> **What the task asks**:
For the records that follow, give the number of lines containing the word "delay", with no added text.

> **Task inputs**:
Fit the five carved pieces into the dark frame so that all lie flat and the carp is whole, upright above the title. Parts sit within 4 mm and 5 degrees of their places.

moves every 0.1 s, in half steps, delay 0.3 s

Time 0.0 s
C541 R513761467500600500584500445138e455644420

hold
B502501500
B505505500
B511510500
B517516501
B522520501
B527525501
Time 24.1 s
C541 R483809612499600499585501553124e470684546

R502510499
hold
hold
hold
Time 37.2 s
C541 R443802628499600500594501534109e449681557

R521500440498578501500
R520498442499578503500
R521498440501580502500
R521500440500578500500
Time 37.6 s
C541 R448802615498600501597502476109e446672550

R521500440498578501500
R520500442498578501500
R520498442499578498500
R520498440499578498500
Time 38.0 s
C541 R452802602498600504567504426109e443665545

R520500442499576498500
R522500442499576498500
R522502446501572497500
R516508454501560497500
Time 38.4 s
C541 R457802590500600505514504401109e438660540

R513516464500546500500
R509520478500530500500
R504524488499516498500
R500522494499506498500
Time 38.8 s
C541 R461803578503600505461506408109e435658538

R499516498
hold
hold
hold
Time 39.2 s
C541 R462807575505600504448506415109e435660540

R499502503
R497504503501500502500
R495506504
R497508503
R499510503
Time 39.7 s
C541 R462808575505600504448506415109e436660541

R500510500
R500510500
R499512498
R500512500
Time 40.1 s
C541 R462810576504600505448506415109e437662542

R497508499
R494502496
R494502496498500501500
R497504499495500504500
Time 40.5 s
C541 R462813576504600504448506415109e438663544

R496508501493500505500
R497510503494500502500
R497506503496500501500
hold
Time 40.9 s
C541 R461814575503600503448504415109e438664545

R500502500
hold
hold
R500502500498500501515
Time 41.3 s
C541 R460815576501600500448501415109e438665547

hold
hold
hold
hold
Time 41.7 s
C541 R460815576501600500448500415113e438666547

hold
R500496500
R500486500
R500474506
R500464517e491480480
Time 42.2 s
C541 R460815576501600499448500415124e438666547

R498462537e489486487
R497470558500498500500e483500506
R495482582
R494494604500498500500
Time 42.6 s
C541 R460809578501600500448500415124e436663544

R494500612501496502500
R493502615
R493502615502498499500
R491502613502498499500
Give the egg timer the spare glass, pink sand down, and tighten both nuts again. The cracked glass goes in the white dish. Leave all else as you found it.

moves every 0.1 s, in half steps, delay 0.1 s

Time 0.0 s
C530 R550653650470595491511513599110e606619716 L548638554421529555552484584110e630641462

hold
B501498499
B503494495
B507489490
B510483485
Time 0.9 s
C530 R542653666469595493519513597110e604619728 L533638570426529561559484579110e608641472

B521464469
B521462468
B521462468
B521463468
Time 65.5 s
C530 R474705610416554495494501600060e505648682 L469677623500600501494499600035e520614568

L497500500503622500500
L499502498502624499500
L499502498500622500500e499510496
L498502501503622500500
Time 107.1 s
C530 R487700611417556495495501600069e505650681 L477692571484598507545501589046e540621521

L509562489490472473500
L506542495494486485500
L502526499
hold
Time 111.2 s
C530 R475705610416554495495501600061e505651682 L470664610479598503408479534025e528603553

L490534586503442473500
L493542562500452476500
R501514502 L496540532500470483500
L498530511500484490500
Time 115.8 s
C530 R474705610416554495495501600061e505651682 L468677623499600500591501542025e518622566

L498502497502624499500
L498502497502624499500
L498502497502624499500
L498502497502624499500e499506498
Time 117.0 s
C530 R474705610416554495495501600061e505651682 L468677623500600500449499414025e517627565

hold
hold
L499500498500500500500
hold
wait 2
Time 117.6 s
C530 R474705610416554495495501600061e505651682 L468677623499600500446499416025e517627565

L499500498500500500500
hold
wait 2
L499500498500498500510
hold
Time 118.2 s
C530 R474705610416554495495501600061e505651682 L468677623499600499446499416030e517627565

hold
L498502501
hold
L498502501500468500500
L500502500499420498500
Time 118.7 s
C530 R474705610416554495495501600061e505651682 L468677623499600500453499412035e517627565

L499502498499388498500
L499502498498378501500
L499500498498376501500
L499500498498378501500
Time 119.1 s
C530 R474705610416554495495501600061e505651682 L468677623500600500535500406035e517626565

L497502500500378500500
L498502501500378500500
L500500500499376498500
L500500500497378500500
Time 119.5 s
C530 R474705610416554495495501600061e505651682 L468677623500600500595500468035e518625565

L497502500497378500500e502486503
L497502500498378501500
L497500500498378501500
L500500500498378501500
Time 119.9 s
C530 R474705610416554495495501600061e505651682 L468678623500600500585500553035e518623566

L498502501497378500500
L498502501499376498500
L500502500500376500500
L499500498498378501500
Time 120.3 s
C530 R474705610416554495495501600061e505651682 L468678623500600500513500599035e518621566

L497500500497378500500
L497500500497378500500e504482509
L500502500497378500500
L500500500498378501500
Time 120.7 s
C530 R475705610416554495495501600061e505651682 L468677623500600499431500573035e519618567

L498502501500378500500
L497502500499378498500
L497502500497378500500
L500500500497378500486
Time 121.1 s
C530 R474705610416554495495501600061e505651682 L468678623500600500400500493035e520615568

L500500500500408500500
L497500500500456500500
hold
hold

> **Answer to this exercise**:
2